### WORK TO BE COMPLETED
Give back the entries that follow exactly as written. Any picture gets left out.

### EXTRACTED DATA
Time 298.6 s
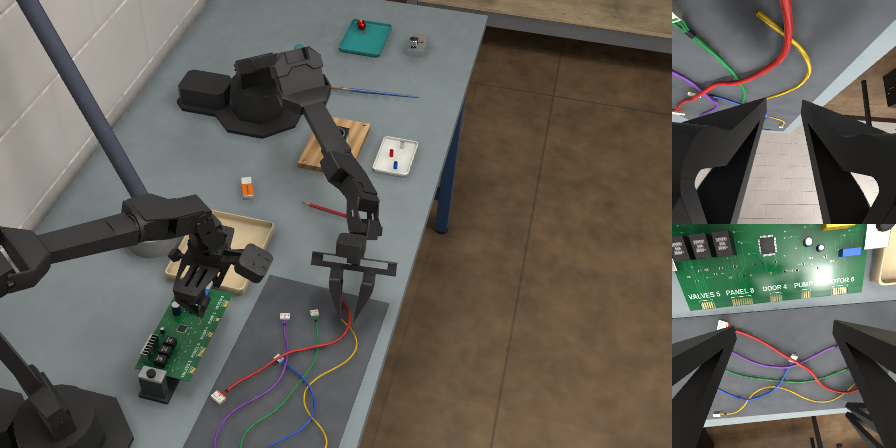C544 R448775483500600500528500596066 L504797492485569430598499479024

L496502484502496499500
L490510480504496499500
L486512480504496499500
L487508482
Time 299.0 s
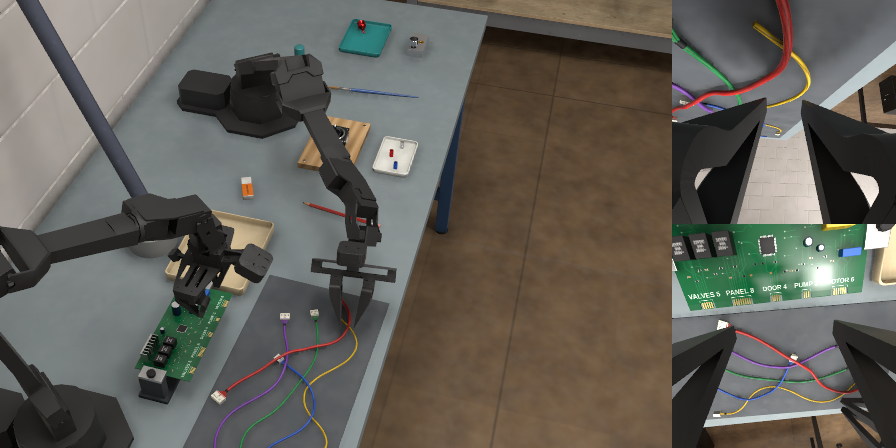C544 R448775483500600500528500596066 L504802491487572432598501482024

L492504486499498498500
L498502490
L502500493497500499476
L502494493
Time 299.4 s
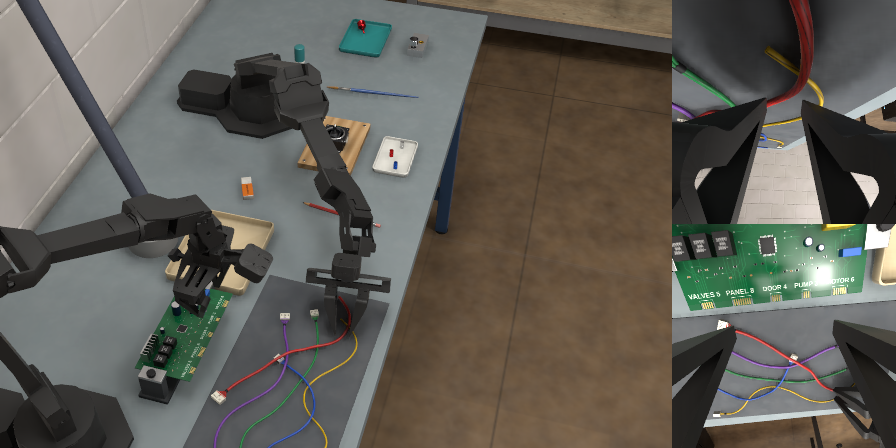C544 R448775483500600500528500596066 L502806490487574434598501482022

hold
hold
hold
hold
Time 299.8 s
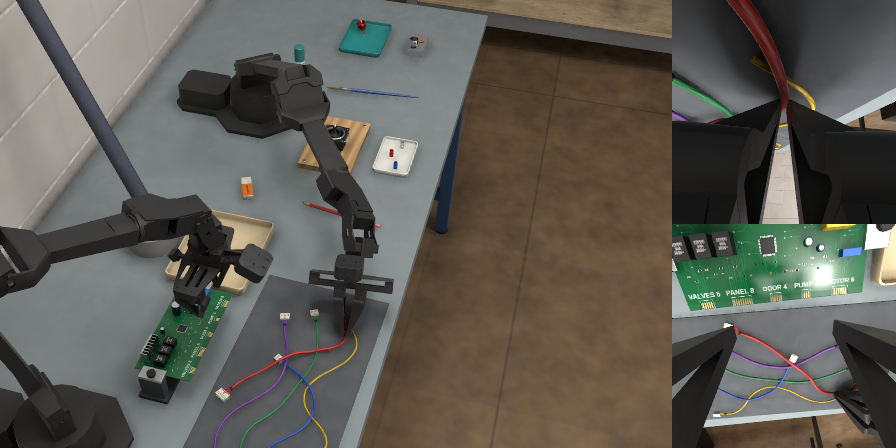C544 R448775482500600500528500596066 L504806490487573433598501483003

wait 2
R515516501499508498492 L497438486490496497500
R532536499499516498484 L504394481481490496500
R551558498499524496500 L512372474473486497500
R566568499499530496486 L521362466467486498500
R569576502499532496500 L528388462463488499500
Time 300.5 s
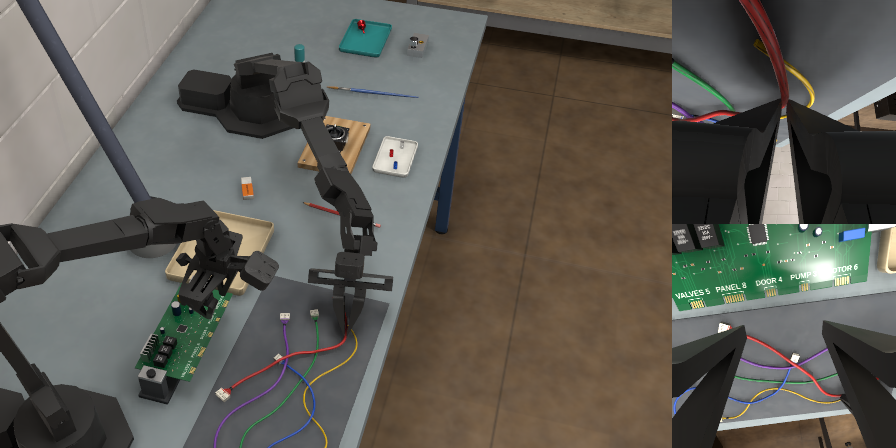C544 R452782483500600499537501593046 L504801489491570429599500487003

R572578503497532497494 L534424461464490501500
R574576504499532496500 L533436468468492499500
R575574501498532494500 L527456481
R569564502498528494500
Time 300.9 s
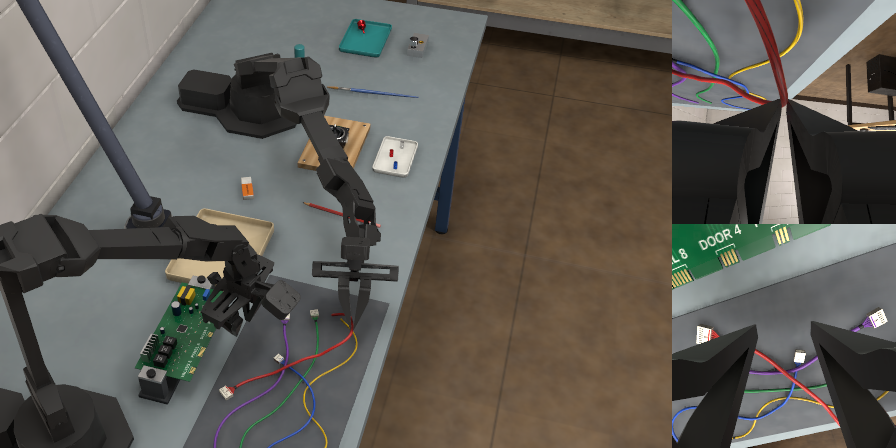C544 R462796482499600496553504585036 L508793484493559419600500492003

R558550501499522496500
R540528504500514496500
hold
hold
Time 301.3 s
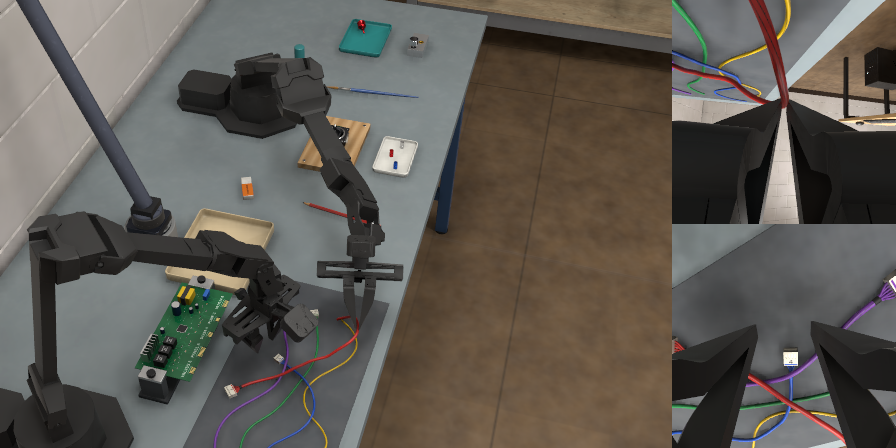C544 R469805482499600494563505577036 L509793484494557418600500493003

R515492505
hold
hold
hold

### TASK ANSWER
Time 298.6 s
C544 R448775483500600500528500596066 L504797492485569430598499479024

L496502484502496499500
L490510480504496499500
L486512480504496499500
L487508482
Time 299.0 s
C544 R448775483500600500528500596066 L504802491487572432598501482024

L492504486499498498500
L498502490
L502500493497500499476
L502494493
Time 299.4 s
C544 R448775483500600500528500596066 L502806490487574434598501482022

hold
hold
hold
hold
Time 299.8 s
C544 R448775482500600500528500596066 L504806490487573433598501483003

wait 2
R515516501499508498492 L497438486490496497500
R532536499499516498484 L504394481481490496500
R551558498499524496500 L512372474473486497500
R566568499499530496486 L521362466467486498500
R569576502499532496500 L528388462463488499500
Time 300.5 s
C544 R452782483500600499537501593046 L504801489491570429599500487003

R572578503497532497494 L534424461464490501500
R574576504499532496500 L533436468468492499500
R575574501498532494500 L527456481
R569564502498528494500
Time 300.9 s
C544 R462796482499600496553504585036 L508793484493559419600500492003

R558550501499522496500
R540528504500514496500
hold
hold
Time 301.3 s
C544 R469805482499600494563505577036 L509793484494557418600500493003

R515492505
hold
hold
hold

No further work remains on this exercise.